Mediaumat.id – Menurut Konsultan dan Trainer Muhammad Karebet Widjajakusuma, dunia perlu kepemimpinan transformasional dengan way of life (jalan hidup) Islam.
“Saya tegaskan di sini, dalam bahasa akademik, bahwa model kepemimpinan yang perlu dunia lakukan hari ini adalah kepemimpinan transformasional dengan way of life Islam. Hanya dengan kepemimpinan seperti ini akan membawa keberkahan dunia akhirat,” tuturnya dalam acara Maulid Leadership Forum (MLF) 1444 H: Kepemimpinan Islami Meraih Islam Kaffah yang diselenggarakan secara daring, Sabtu (8/10/2022).

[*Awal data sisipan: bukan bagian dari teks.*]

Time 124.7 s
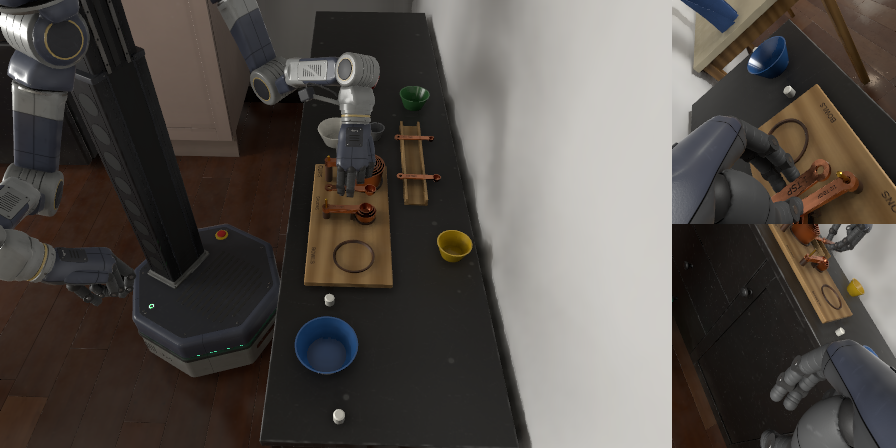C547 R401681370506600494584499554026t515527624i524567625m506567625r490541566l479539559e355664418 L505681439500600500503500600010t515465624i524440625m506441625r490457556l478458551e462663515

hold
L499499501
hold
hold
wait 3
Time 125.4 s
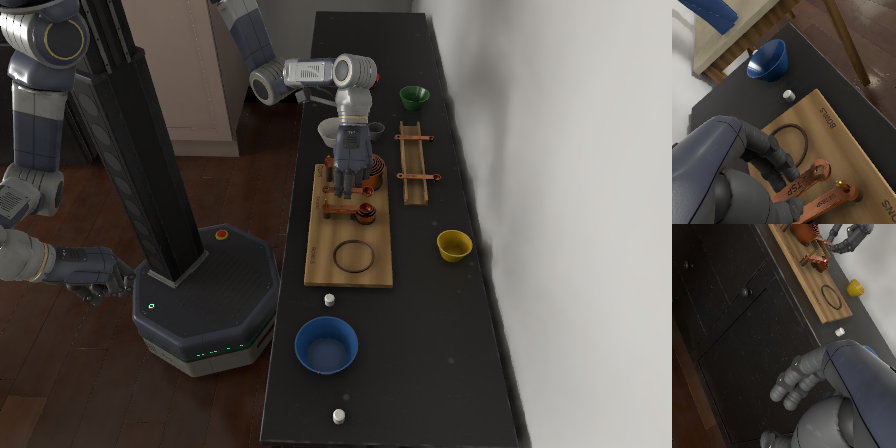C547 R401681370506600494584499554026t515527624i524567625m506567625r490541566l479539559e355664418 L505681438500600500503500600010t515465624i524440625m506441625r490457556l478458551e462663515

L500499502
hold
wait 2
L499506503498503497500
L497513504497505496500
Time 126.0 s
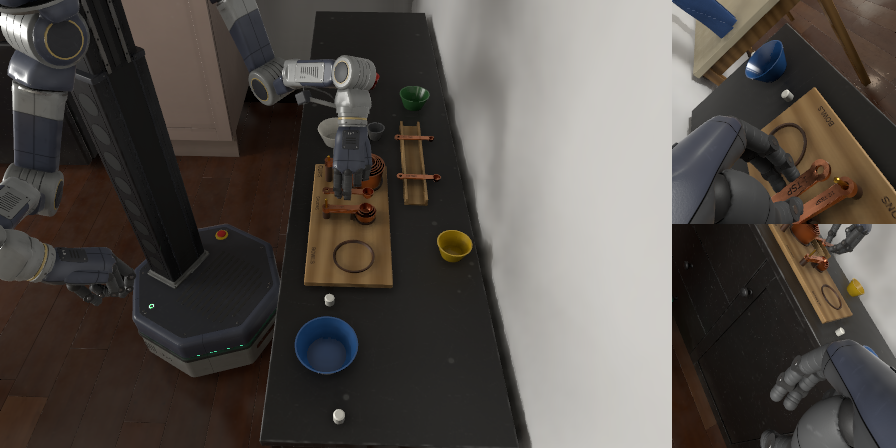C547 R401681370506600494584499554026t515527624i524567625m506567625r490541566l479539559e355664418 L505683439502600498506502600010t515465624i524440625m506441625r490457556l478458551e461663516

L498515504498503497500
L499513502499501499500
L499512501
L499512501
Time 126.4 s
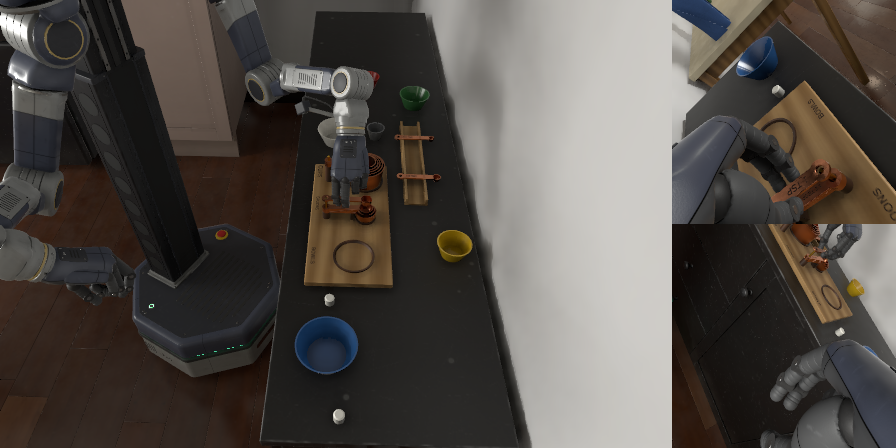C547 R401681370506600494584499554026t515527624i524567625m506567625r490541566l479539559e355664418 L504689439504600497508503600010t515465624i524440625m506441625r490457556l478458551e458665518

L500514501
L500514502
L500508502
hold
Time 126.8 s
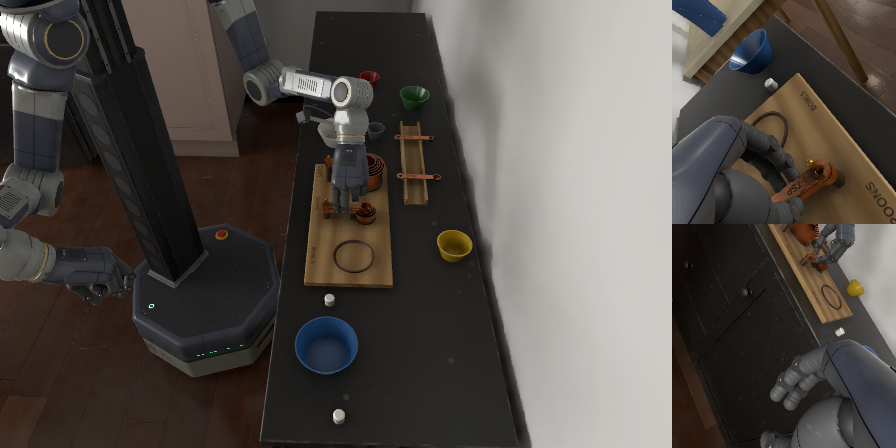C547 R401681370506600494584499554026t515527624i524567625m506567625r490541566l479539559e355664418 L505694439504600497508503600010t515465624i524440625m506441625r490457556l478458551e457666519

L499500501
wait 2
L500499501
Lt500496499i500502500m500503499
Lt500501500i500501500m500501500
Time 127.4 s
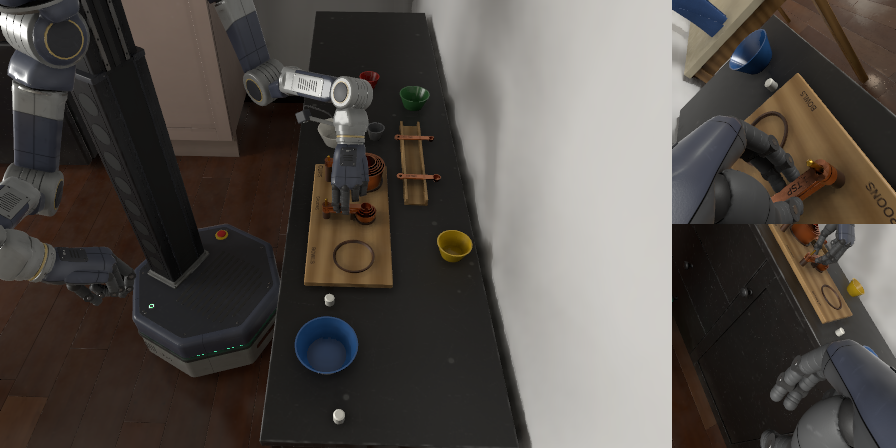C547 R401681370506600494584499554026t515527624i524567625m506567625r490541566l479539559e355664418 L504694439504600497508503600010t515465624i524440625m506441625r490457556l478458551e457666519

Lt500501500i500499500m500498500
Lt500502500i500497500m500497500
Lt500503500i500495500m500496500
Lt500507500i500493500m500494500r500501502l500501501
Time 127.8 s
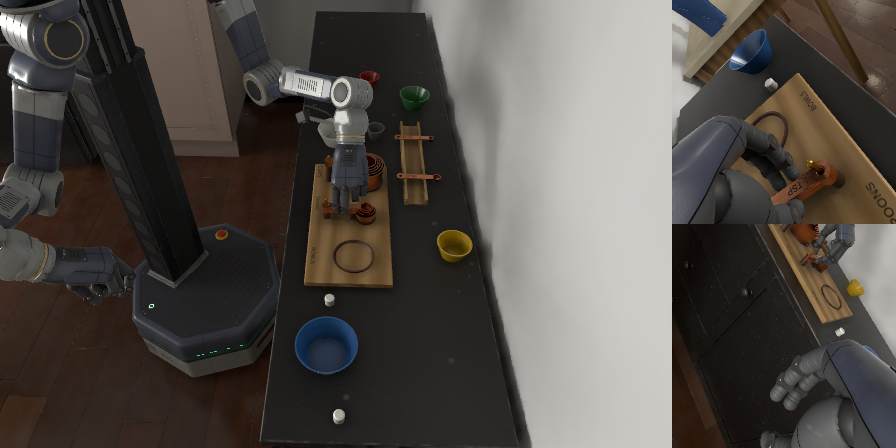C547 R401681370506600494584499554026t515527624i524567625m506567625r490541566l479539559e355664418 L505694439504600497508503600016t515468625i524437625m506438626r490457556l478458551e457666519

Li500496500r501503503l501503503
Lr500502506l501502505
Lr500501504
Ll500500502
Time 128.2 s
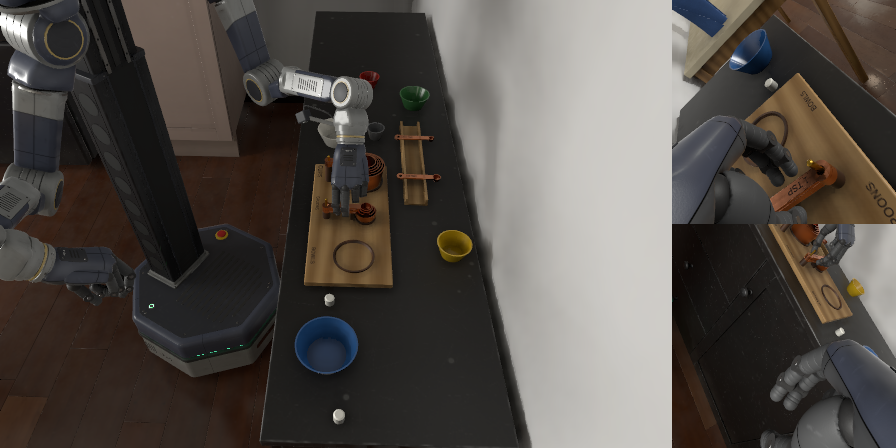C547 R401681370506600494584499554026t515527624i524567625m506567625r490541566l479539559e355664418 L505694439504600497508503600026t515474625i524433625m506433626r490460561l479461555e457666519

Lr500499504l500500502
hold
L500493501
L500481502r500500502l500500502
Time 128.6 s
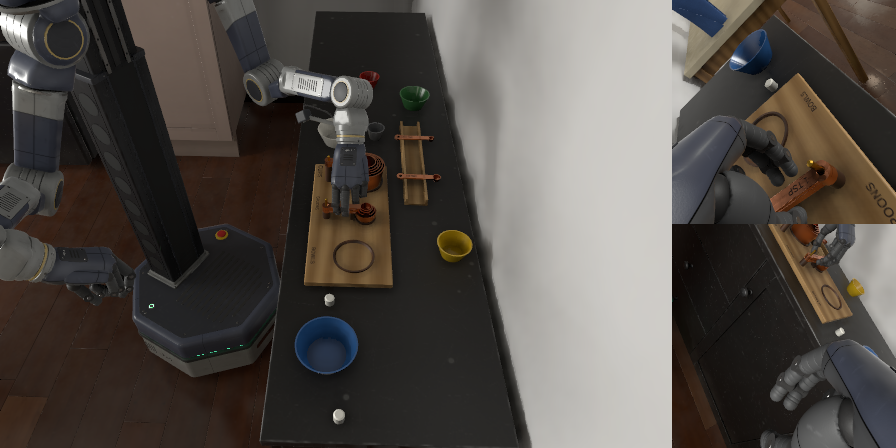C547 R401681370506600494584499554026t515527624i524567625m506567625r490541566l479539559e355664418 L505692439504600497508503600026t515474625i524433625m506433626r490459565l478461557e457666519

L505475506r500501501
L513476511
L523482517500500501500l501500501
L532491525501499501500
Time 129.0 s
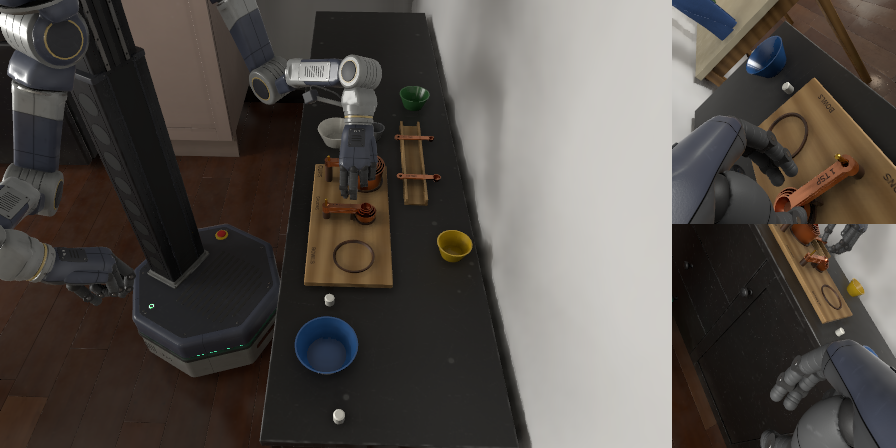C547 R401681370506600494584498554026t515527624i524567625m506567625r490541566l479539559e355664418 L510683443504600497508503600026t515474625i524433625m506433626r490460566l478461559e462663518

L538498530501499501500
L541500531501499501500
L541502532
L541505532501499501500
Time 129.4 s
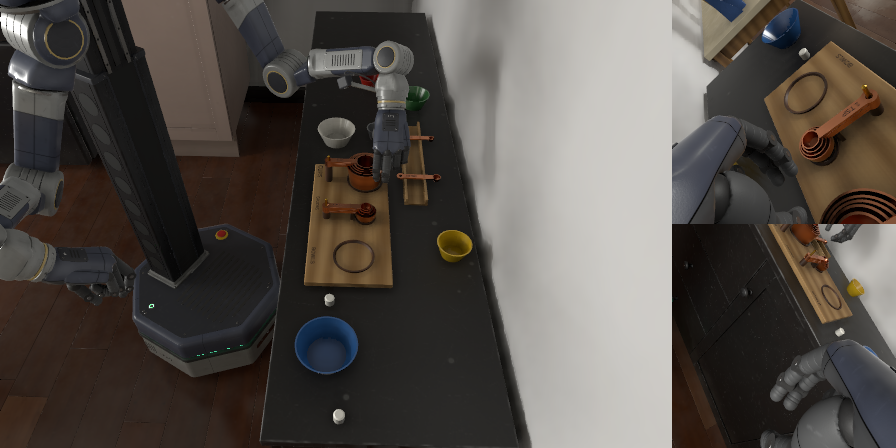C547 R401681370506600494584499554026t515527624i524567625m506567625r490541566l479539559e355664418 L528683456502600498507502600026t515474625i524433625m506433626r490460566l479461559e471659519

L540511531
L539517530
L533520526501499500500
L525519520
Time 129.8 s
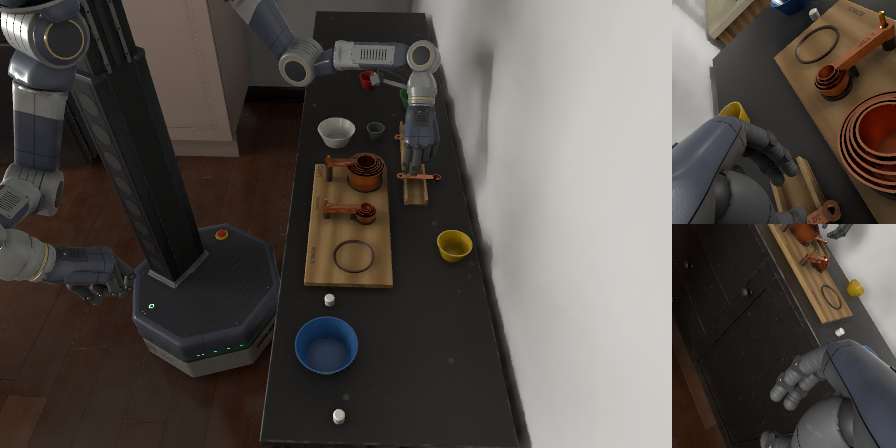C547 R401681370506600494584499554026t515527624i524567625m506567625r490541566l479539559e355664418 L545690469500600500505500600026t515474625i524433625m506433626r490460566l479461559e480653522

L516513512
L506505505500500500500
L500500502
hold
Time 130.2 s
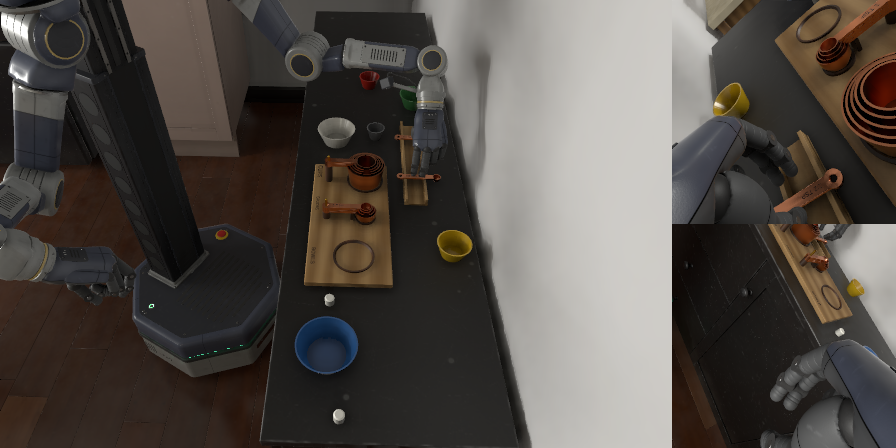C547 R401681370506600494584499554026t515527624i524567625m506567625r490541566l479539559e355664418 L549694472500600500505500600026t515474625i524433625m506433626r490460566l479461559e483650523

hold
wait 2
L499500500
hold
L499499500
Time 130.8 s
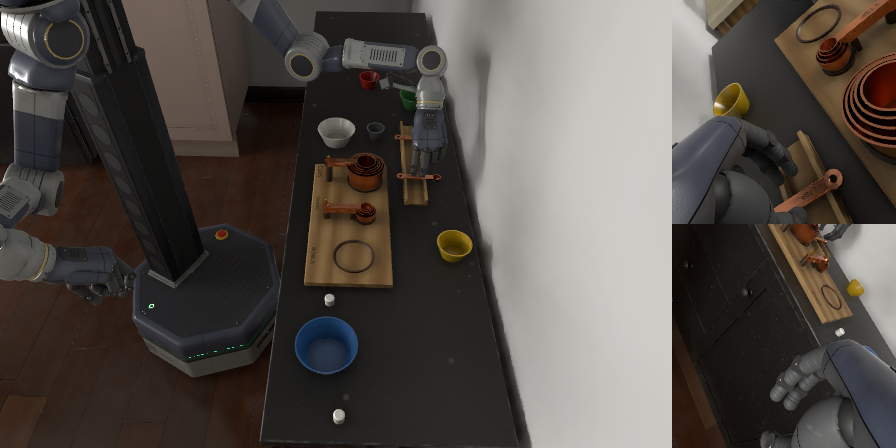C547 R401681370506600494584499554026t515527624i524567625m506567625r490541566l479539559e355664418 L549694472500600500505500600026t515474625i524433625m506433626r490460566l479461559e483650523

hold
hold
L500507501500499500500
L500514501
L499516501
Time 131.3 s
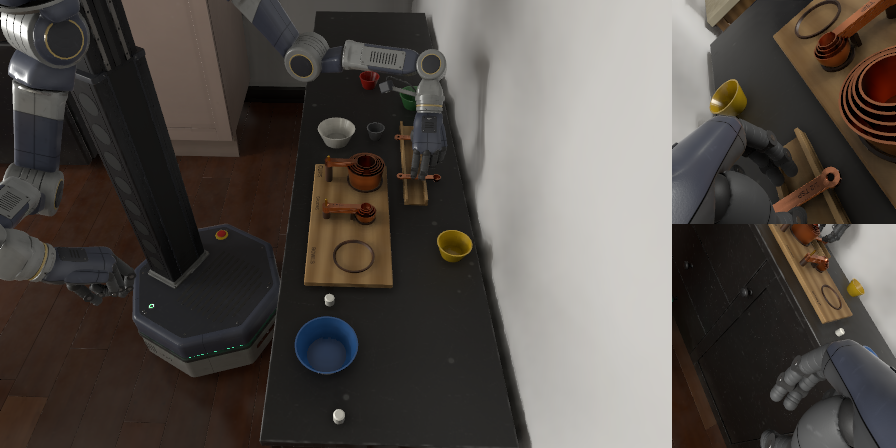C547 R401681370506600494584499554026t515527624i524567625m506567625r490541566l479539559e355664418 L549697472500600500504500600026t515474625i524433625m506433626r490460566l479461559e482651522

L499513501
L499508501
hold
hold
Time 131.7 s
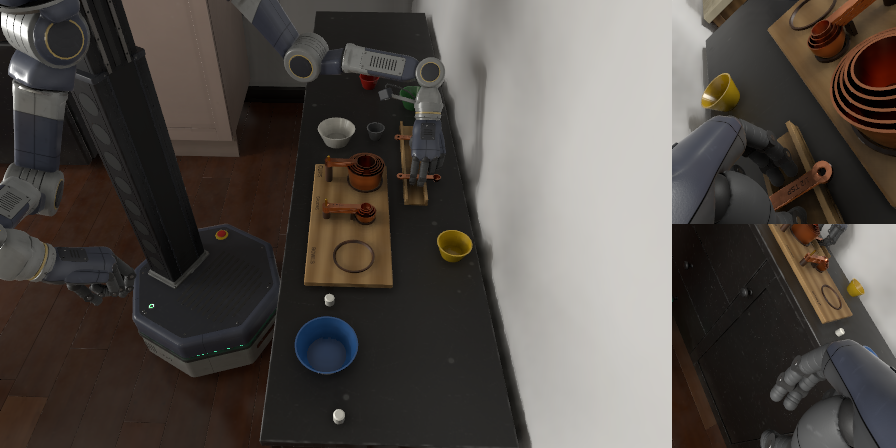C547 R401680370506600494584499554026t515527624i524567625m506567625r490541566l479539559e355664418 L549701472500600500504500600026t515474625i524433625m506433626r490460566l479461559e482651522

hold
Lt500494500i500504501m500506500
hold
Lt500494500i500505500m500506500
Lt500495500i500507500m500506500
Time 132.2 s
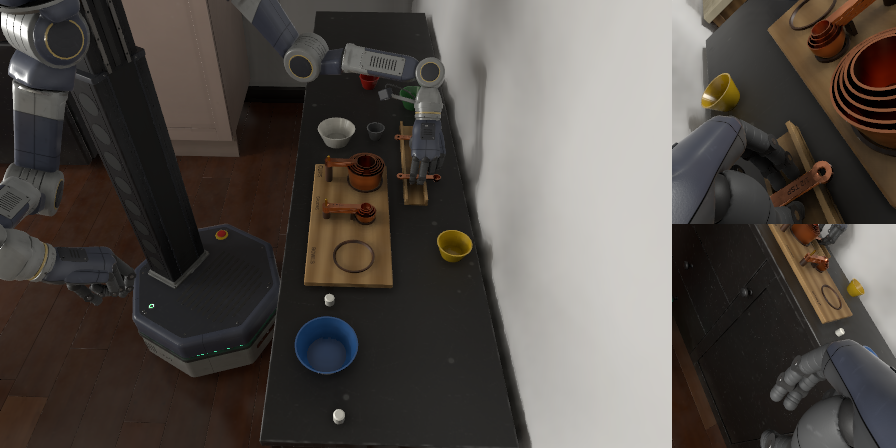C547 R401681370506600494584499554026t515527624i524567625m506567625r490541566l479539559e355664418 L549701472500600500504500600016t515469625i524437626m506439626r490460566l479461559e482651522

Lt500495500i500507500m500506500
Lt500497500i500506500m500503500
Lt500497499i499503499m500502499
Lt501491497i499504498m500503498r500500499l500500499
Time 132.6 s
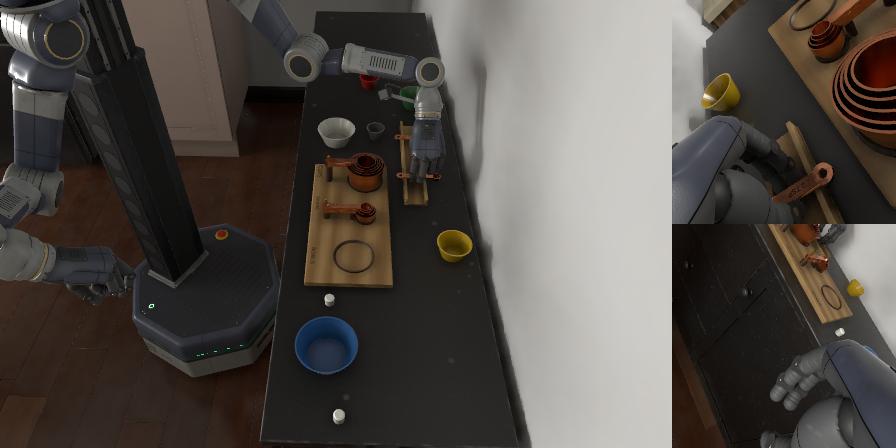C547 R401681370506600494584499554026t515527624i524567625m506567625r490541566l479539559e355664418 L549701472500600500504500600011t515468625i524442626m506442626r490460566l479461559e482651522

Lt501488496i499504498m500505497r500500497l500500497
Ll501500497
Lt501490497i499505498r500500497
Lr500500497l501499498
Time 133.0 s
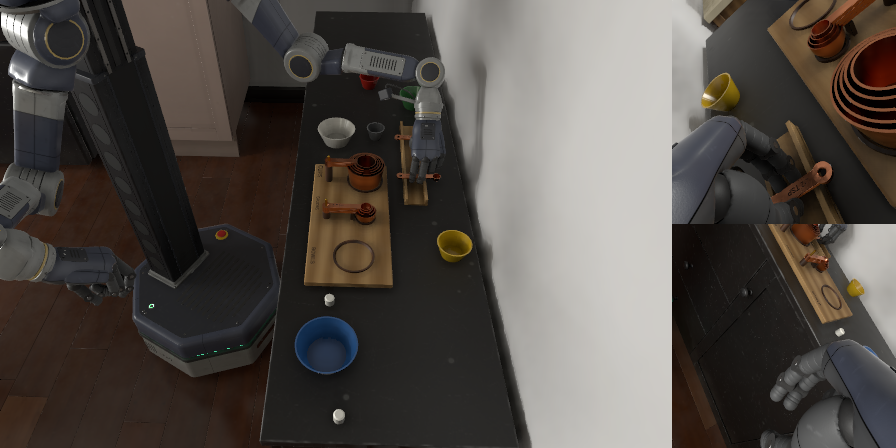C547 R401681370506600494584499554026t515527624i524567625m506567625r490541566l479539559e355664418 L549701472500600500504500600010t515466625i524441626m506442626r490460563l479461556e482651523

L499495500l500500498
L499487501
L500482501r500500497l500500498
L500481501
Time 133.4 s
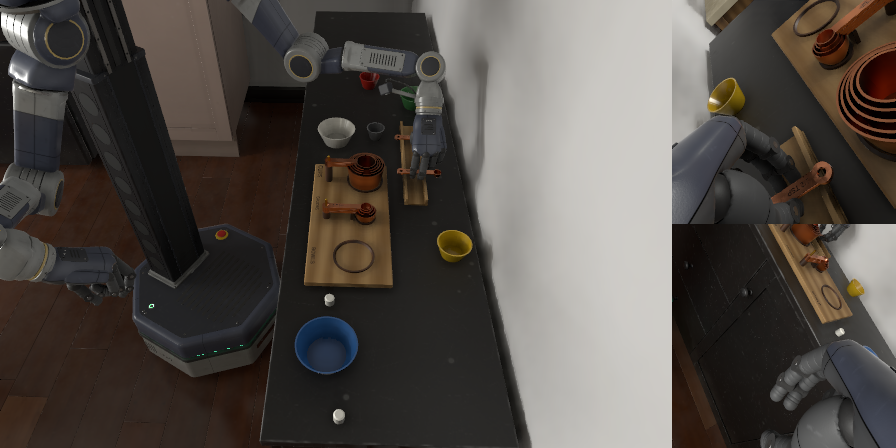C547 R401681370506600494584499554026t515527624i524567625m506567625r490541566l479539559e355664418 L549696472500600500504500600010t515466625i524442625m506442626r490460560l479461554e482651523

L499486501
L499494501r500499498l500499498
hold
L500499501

Pak Kar, panggilan akrabnya, menjelaskan bahwa kepemimpinan itu fitrah, dan kepemimpinan itu banyak modelnya di antaranya adalah kepemimpinan transformasional yang syaratnya adalah way of life. “Sedangkan way of life ada dua, Islam dan tidak Islam,” jelasnya dalam acara yang ditonton 24 ribu pemirsa.
“Kalau Islam hasilnya begini, kalau tidak Islam hasilnya jauh dari yang kita harapkan,” lanjutnya.
Ia memaparkan transformasional dengan Islam. “Transformasional dengan Islam yang dituntunkan oleh Rasulullah SAW ini akan membawa ketaatan. Karena beriman, taat,” paparnya.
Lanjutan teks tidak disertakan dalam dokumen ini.